01. memento mori

47 9 0
                                        

Dziesięć godzin do świtu

Oops! This image does not follow our content guidelines. To continue publishing, please remove it or upload a different image.

Dziesięć godzin do świtu

— Pierdolony Josh Washington — westchnęła Cassandra, stojąc przed zamkniętą bramą. Rozejrzała się po okolicy, jednak nie było tam nic, co mogłoby jej pomóc w przedostaniu się do kolejki. Podeszła więc do kamiennego murku i zaczęła się wspinać, ale będąc już prawie na górze, omsknęła jej się noga i boleśnie upadła na plecy. Z jej ust wyrwał się krótki krzyk, jednak zacisnęła zęby i obolała podjęła drugą próbę. Tym razem wyszło jej bez komplikacji.

— Halo? Jest tu ktoś? — Damski głos przerwał ciszę kanadyjskiego lasu. Cass rozpoznała w nim Jessicę i faktycznie - po chwili zza drzew wyłoniła jej się szczupła sylwetka blondynki. Gdy dziewczyna ją zauważyła, uśmiechnęła się blado, jednak podeszła do niej, aby przytulić się na powitanie. — Och, Cass! Wieki cię nie widziałam! Wszystko okej? Słyszałam krzyk.

— Trochę sobie obiłam dupę, ale poza tym żyję — odpowiedziała Cassie, odsuwając się od koleżanki.
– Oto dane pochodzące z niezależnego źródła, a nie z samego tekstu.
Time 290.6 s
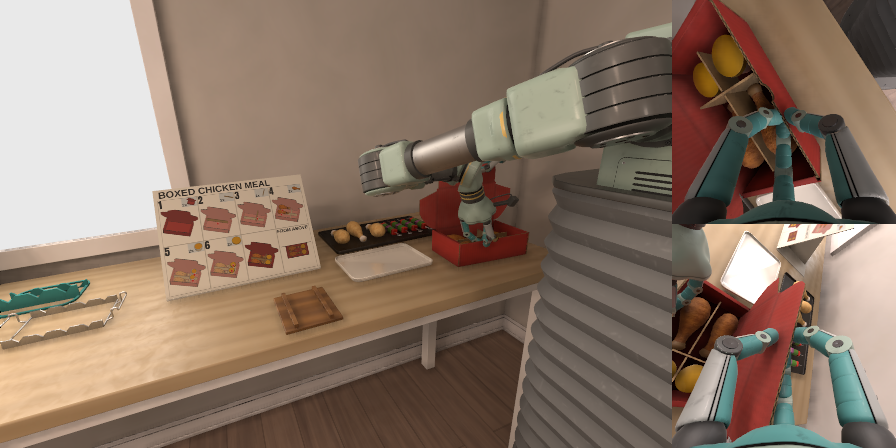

Racja, w ciągu tego roku od ich ostatniego wypadu część z nich skończyła szkołę średnią, podczas gdy Jess, Matt i Ashley zostali w ostatniej klasie liceum. W związku z tym nie miały za dużo możliwości do spotkań - nie żeby wcześniej trzymały się szczególnie blisko. Jess zawsze wydawała jej się płytka, może trochę głupiutka, ale przede wszystkim - fałszywa. Widziała jej spojrzenia rzucane w stronę Mike'a, szukanie niby przypadkowego kontaktu fizycznego z chłopakiem swojej najlepszej przyjaciółki, ale przede wszystkim - to ona wyszła z propozycją pranka na Hannah.

Chociaż w niektórych kwestiach były podobne. Obie seksualizowały siebie, aby poczuć, że są coś warte.

— Jak ci minął ten rok? Czasami na imprezach gdzieś cię łapałam kątem oka i chciałam podejść zagadać, ale zawsze było coś, co mnie odciągało od tego pomysłu — zaczęła Jess, prowadząc ją do kolejki.

— Coś czy ktoś? — sarknęła jej w odpowiedzi szatynka. Nie starała się nawet zabrzmieć miło - widziała Em po tym, jak Mike ją zostawił i chociaż na co dzień zgrywała silną laskę, to przeszła rozstanie dosyć ciężko. Nie ma co się dziwić, w końcu byli razem od początku liceum.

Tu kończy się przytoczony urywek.